15-09-2020 16:43 - CRONACA ITALIANA
“La mattina di martedì 15 settembre don Roberto Malgesini è stato ucciso a Como, in piazza San Rocco, da un senza fissa dimora con problemi psichici. Sul luogo si è subito recato il vescovo della diocesi di Como monsignor Oscar Cantoni, il quale, subito, ha espresso «dolore e sgomento per la morte del nostro don Roberto. Ma è anche forte l’orgoglio della Chiesa di Como per la testimonianza di un sacerdote che ha dato la vita per Gesù attraverso gli ultimi»”.

E’ quanto riportato dal Sito della Diocesi di Como. L’ assassino si sarebbe poi subito costituito.

Don Roberto, nativo di Regoledo di Cosio, aveva compiuto 51 anni lo scorso mese di agosto. Ordinato prete nel giugno 1998 era stato vicario prima a Gravedona (fino al 2003), poi a Lipomo (dal 2003 al 2008). Dal 2008 era collaboratore a San Rocco, poi di-venuta, con San Bartolomeo, comunità pastorale “Beato Scalabrini”.

Come specificato anche dall’Ansa l'uomo che ha ucciso don Roberto è un tunisino di 53 anni con vari decreti di espulsione alle spalle dal 2015.
Don Malgesini era conosciuto in città per il suo impegno a favore dei migranti.

Sul sito dell’ Ansa si legge anche che secondo una prima ricostruzione dell'omicidio, don Roberto Malgesini stava iniziando il suo giro di distribuzione delle prime colazioni.

Sotto casa, nella canonica di San Rocco c'è ancora la sua Panda grigia con tutto il necessario.

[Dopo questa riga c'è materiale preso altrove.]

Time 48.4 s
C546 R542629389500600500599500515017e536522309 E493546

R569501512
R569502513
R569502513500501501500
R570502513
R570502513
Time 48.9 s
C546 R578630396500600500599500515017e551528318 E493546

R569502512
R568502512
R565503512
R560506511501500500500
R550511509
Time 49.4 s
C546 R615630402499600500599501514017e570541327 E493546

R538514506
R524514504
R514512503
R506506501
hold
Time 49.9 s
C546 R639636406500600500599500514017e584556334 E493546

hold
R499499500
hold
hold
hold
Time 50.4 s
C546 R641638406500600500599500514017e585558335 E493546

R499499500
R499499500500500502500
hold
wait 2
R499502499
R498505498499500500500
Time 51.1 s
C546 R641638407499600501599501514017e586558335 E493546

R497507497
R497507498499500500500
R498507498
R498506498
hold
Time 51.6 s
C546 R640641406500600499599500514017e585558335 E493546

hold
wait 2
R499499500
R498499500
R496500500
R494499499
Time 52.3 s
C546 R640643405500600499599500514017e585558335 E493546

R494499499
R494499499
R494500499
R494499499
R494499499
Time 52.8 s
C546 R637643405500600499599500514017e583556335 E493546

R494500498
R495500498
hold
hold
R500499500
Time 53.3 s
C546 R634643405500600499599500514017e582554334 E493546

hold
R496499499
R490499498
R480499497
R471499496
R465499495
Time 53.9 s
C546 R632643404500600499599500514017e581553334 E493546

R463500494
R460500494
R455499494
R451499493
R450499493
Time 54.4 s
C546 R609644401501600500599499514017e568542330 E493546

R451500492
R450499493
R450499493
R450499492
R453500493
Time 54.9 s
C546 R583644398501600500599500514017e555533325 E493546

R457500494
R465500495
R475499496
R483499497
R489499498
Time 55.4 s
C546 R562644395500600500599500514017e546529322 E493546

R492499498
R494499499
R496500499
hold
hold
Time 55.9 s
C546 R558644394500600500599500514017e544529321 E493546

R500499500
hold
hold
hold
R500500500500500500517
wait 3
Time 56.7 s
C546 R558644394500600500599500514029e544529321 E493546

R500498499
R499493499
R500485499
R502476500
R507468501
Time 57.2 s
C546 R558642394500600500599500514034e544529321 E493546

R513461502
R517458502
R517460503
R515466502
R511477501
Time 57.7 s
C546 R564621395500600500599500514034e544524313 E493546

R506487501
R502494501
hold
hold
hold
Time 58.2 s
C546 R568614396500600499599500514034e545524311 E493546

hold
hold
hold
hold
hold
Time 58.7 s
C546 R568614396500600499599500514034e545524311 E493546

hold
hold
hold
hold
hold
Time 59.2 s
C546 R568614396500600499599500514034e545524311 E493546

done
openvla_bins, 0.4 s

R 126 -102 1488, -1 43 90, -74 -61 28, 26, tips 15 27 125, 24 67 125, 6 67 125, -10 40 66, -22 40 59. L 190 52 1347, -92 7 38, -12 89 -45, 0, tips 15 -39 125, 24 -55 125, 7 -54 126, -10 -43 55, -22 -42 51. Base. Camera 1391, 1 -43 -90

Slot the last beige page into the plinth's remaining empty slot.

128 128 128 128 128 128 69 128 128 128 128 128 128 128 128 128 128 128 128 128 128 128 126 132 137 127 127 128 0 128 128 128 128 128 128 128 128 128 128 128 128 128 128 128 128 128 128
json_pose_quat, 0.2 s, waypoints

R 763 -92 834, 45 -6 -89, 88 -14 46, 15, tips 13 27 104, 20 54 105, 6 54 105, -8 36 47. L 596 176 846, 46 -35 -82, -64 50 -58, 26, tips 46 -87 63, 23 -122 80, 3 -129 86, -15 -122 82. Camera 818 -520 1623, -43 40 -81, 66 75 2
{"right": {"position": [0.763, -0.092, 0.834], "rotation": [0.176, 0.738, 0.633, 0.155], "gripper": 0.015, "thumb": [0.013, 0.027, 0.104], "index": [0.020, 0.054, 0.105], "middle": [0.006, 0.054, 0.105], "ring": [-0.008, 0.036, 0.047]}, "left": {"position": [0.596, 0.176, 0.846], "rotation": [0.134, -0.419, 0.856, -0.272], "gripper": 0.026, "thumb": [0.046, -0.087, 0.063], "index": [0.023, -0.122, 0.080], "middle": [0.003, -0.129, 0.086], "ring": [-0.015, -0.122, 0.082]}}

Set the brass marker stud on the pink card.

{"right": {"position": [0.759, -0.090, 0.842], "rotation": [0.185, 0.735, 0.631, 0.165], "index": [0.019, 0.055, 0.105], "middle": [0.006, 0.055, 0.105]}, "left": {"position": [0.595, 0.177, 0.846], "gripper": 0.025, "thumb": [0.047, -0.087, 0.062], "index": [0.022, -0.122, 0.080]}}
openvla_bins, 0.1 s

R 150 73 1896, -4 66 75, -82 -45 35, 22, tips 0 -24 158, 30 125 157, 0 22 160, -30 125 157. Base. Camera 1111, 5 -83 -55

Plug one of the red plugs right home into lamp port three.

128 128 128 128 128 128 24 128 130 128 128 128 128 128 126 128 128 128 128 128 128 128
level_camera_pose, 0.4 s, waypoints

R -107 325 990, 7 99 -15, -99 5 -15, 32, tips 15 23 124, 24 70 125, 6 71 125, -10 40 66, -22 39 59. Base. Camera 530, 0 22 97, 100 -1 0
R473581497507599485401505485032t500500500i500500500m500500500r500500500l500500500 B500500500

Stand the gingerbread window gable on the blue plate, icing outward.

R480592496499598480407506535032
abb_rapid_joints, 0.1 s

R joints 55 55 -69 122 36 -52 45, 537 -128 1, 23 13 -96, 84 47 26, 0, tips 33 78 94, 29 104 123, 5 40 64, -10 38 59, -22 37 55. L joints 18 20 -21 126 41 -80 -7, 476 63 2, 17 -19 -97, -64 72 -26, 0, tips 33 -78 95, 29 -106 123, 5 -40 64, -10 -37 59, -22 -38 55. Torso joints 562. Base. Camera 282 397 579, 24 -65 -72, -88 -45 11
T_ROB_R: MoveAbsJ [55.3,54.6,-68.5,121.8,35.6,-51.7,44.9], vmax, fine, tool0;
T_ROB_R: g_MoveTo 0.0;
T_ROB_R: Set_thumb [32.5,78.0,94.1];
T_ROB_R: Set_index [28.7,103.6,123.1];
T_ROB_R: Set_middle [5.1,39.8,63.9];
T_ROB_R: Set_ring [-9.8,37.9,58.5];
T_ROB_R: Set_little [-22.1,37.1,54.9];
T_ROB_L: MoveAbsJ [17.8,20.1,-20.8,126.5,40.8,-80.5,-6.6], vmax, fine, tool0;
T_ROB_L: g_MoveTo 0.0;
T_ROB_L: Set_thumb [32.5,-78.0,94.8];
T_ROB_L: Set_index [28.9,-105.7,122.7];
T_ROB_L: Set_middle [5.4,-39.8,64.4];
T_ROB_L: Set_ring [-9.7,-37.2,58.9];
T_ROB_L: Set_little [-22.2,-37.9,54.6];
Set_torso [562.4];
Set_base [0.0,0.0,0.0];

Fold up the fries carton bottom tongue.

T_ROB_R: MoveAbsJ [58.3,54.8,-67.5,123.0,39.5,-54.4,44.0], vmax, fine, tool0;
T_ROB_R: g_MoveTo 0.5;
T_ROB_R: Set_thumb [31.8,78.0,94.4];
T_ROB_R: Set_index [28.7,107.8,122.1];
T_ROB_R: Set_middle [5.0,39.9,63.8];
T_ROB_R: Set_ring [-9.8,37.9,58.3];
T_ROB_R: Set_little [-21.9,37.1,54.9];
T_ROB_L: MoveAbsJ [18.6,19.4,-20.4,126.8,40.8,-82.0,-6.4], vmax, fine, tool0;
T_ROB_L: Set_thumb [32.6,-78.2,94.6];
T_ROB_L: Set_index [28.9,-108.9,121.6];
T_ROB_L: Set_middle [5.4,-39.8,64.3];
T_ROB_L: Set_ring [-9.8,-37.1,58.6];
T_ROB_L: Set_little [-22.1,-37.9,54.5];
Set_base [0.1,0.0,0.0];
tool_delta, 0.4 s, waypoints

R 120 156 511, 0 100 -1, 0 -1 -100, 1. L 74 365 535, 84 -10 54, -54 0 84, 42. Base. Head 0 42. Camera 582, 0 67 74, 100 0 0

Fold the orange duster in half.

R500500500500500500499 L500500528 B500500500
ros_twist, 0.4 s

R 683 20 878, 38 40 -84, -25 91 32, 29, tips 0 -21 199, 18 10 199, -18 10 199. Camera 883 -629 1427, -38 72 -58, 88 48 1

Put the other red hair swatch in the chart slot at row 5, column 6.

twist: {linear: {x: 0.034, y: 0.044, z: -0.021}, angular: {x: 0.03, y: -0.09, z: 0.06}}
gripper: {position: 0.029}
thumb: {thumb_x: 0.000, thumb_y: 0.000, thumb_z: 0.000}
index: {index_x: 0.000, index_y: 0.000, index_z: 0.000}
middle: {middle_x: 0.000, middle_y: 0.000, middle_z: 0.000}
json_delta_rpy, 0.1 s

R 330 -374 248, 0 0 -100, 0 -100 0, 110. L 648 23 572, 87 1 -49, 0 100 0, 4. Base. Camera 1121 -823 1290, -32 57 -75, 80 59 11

Probabilmente il sacerdote ha trovato l'omicida ad aspettarlo: era una persona che don Roberto conosceva, un senza tetto al quale forniva assistenza e con il quale pare fosse anche in buoni rapporti.

Resta da capire cosa sia successo tra i due, perché non vi sarebbero testimoni dell'aggressione.

Don Roberto è stato colpito da varie coltellate, quella letale al collo: il corpo era ad una ventina di metri dall'auto, dove c'è un piccolo spiazzo in cui si trovano solitamente gli immigrati. Dopo avere ferito mortalmente il prete, l'omicida è andato a piedi a costituirsi alla caserma dei carabinieri, che dista circa 400 metri da San Rocco. Lungo il percorso vi sono gocce di sangue lasciate dall'omicida.

La città di Como nel gennaio del 1999 aveva vissuto un fatto tragicamente simile: a Ponte Chiasso venne ucciso a coltellate il parroco don Renzo Beretta, da un immigrato al quale aveva dato accoglienza.